Indian food is different from the rest of the world not only in taste but also in cooking methods. It reflects an absolute blend of various cultures and ages. Various civilisations influence Indian food culture. This has contributed their bit in its overall development and the present form.
The foods of India are better known for its spiciness. All over India, be it North India or South India, the spices are used generously in food. But one must not forget that every single spice used in Indian cuisines carries some or the other nutritional as well as medicinal properties.
North Indian Food
Food in north India, starting with Kashmiri cuisines, they reflect strong Central Asian influences. In Kashmir, mostly all the platters are prepared around the main course of rice found copiously in the beautiful valley. Also, another delicious item cooked here is the ‘Saag‘. It is prepared with a green leafy vegetable known as the ‘Hak’.
But on the other hand states like Punjab, Haryana and Uttar Pradesh show high utilization of chapatis as a staple food. Again, these chapatis are prepared with an abundant variety of flours such as wheat, rice, maida, besan etc. Besides chapatis other closely related pieces of bread baked in these regions which include Tandoori, Rumaali roti and Naan etc. However, in the northern region impact of Mughlai food is quite obvious as the Mughlai cuisine is one of the most famous cuisines in the states of Uttar Pradesh and other states of Northern India. Some of the most famous delicacies of the Mughlai cuisine are the Galawti Kebab, Mutton Rara, Handi Gosht.
Delicacies from West India
In the western states of India, the desert cuisine is famous for its unique taste and varieties of food. Rajasthan and Gujarat are the states that represent the majority dessert flavour of Indian food. Here an immense variety of dals and “achars” (pickles/preserves) are used that simply substitute the relative lack of fresh vegetables in these areas.
In the states like Maharashtra, the food is usually a blend of both North as well as South cooking techniques. Here people use both the rice and the wheat with the same amount of interest. Along the coastline of Mumbai, a vast variety of fishes is available. Some of the delicious preparations include the dishes like the “Bombay Prawn” and Pomfret. In Maharashtra, several street foods are also very famous like the Bombay special “Vada Pav”, ” Alu Vadi”, “Pav Bhaji”. The desert cuisine of Maharashtra includes some of the world-famous delicacies like the “Puran Poli” and the “Modaks”.

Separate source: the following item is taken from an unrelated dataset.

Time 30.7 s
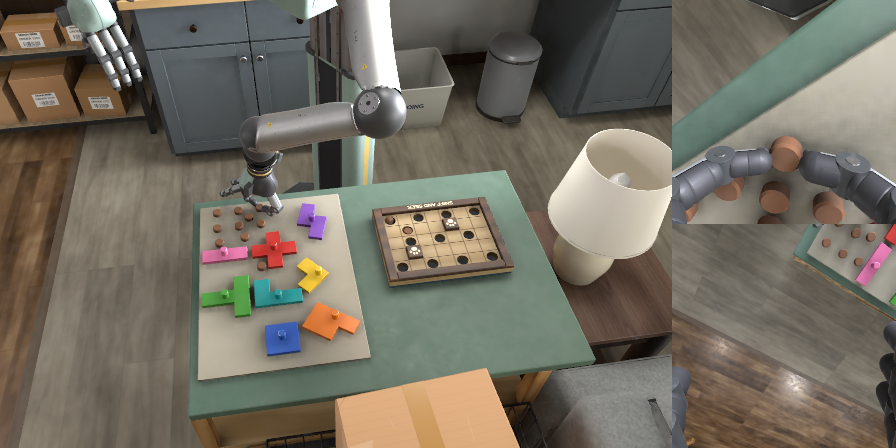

In Goa another coastline state of India, it is further down towards south, one can notice the Portuguese influence in the cooking styles as well as in the dishes. Some of the major dishes of this region are the sweet and sour Vindaloo, duck baffled, Sarapatel and egg molie etc.
East Indian Food
In the eastern states of India, the Bengali and Assamese techniques of cooking are noticeable. The staple food of Bengalis is the delicious combination of rice and fish. Usually, the Bengali people love eating a variety of fishes. A unique way of preparing the delicacy known as ‘Hilsa'(a fish) is by wrapping it in the pumpkin leaf and then cooking it. Another unusual ingredient that is frequently used in Bengali cooking is the ‘Bamboo Shoot’. Various sweets are prepared in this region of India by using milk which includes the ‘Roshogollas’, ‘Sandesh’, ‘Cham-cham’ and many more.
South India Delicacies
In the southern states of India, the states make a great blend of spices, fishes and coconuts as most of them have coastal kitchens. In the foods of Tamil Nadu use of tamarind is frequently made so that to impart sourness to the dishes. It simply distinguishes the Tamil Food from other cuisines of India.
The cooking technique of Andhra Pradesh is supposed to make excessive use of chillies. It obviously improves the taste of the dishes.
In Kerala, some of the mouth-watering dishes are the lamb, stew and appams, from the coasts of Malabar the delicacy included are fried prawns, Idlis, Dosas, fish molie and rice puttu. Another famous delicacy of this region is the sweetened coconut milk. Yet another dish is Puttu, which is glutinous rice powder that is steamed like a pudding in a bamboo shoot.